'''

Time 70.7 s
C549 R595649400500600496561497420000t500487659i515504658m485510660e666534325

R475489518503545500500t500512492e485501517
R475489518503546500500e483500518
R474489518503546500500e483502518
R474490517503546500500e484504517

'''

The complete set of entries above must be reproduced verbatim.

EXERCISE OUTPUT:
Time 70.7 s
C549 R595649400500600496561497420000t500487659i515504658m485510660e666534325

R475489518503545500500t500512492e485501517
R475489518503546500500e483500518
R474489518503546500500e483502518
R474490517503546500500e484504517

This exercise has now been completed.